ERR syncd#syncd: [none] SAI_API_TUNNEL:_brcm_sai_vxlan_enable:1164 create a vxlan decap tunnel failed with error -5.
ERR syncd#syncd: [none] SAI_API_TUNNEL:brcm_sai_create_tunnel_map_entry:2633 Can't create brcm vxlan tunnel

Is there some additional configuration needed for this asic?

alessandro-veras commented 2 years ago

Hey guys. I have probably the same issue in a Celestica Seastone DX010 running over Tomahawk BCM56960. Any suggestions ? Maybe the same solution is applicable here? How can I find and modify the right file?

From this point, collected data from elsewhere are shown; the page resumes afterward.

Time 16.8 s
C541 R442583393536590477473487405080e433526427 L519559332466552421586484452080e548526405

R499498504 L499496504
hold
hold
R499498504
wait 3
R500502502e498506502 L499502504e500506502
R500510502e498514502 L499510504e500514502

bratashX commented 1 year ago

Hey guys. I have probably the same issue in a Celestica Seastone DX010 running over Tomahawk BCM56960. Any suggestions ? Maybe the same solution is applicable here? How can I find and modify the right file?

Hi alessandro-veras Do you resolve your problem with Celestica Seastone DX010?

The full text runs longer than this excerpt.